心拍確認の日|私の心臓と小さな命の鼓動 #4
昨日は、ほとんど眠れませんでした。
理由は、今日が心拍確認の日だったから。
「ちゃんと動いているかな」
「無事に会えるかな」
目を閉じても、何度も考えてしまいました。
37歳で迎えた今回の妊娠。
これまで、初期流産を経験した方の話や、身近な人の辛い経験を聞くことがありました。
だからこそ、ただ「楽しみ」という気持ちだけではなく、
「大丈夫だと思いたい」
という気持ちの奥に、
「この子はちゃんと生きていてくれているかな」
そんな不安が、ずっと心の中にありました。
その両方を抱えながら朝を迎えました。
妊娠が分かってから、毎日が初めての連続です。
身体の小さな変化に気づいたり、少しのことが気になったり。
「大丈夫」と信じたい気持ちと、もし何かあったらという怖さ。
期待と不安の間を行ったり来たりしています。
そして迎えた、心拍確認の日。
待合室で名前を呼ばれるまでの時間は、とても長く感じました。
緊張で心臓が口から出そうなくらい。
そして、内診。
画面を見ながら先生が伝えてくれた言葉。
「順調ですよ」
その言葉に少しほっとしたものの、私は一番聞きたかったことを尋ねました。
「心拍は確認できますか?」
すると先生が画面を見ながら、
「見てください。トクトク動いてるでしょ」
そう教えてくれました。
画面の中で、小さな小さな鼓動が動いていました。
まだ外からその鼓動に触れることもできない。
普段の生活の中では、生きていることを確認することさえできない。
でも、確かにそこにいて、生きている。
その姿を見た時、胸がいっぱいになりました。
安心。
嬉しさ。
感謝。
そして、これから大切に守っていきたいという気持ち。
いろんな感情が一度に押し寄せてきました。
そして今日、もうひとつ感じたことがあります。
この小さな命の鼓動を見ながら、私は自分自身の心臓のことも考えていました。
私は生まれつき心臓に持病があり、これまで自分の身体と向き合ってきました。
普段の生活では大きな制限なく過ごせています。
でも、術後も夜中に心拍が数秒空いてしまう不整脈が残り、今も薬を続けています。
幼い頃から病院で過ごす時間も多く、周りより少し早く、自分の身体や自分自身と向き合う時間がありました。

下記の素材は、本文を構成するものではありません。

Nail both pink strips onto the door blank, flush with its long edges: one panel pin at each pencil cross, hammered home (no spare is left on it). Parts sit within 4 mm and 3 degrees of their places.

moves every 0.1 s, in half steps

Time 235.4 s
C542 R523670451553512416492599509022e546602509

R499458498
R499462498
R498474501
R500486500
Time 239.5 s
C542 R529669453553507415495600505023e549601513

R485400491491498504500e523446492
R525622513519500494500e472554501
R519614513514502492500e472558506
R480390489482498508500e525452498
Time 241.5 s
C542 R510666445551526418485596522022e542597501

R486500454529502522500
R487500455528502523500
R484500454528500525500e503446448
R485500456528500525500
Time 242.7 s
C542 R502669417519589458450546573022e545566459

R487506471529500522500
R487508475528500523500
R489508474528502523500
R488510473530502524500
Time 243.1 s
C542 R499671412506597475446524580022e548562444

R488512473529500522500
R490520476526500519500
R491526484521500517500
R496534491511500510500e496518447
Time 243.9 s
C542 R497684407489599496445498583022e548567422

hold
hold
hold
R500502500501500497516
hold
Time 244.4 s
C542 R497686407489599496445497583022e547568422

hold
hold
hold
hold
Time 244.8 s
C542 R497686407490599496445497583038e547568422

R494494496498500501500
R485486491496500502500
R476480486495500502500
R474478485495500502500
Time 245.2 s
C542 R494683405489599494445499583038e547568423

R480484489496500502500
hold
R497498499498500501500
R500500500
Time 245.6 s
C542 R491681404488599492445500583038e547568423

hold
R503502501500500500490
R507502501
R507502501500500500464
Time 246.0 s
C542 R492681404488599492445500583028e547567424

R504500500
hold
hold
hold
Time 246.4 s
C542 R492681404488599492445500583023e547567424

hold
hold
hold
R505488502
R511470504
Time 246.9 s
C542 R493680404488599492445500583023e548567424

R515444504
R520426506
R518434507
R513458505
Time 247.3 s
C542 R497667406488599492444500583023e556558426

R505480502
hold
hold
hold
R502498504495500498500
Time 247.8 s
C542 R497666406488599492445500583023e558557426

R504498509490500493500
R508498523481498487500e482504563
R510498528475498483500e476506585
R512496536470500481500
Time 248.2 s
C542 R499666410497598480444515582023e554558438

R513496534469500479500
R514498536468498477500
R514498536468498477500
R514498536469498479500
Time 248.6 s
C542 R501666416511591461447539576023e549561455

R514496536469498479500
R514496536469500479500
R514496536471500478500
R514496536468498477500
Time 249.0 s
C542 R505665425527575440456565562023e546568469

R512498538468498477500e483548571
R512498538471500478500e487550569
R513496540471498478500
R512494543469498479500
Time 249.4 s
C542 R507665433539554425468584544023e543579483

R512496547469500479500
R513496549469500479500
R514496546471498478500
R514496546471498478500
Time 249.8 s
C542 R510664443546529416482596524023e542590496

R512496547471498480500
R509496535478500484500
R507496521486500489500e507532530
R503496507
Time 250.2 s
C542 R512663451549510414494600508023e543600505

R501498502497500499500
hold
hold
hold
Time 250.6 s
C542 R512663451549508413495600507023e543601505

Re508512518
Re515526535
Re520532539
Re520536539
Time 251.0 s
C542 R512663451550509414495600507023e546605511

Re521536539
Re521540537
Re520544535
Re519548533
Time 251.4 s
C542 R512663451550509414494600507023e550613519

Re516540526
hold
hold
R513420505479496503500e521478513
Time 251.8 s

その経験が、今の私の土台になっているのかもしれませんが、
その話は、また別の機会に。
学生時代は、マラソンやスポーツ系の部活動など、制限されることもありました。
でも、私は本当は身体を動かすことが好きでした。
スポーツを見ることも大好きで、試合を見始めると夢中になってしまいます。
大人になってからも、音楽仲間とバスケットボールやフットサルを楽しんでいました。
そして振り返ると、私にとって歌うことも、ただ声を出すことではなく、身体全体を使う表現でした。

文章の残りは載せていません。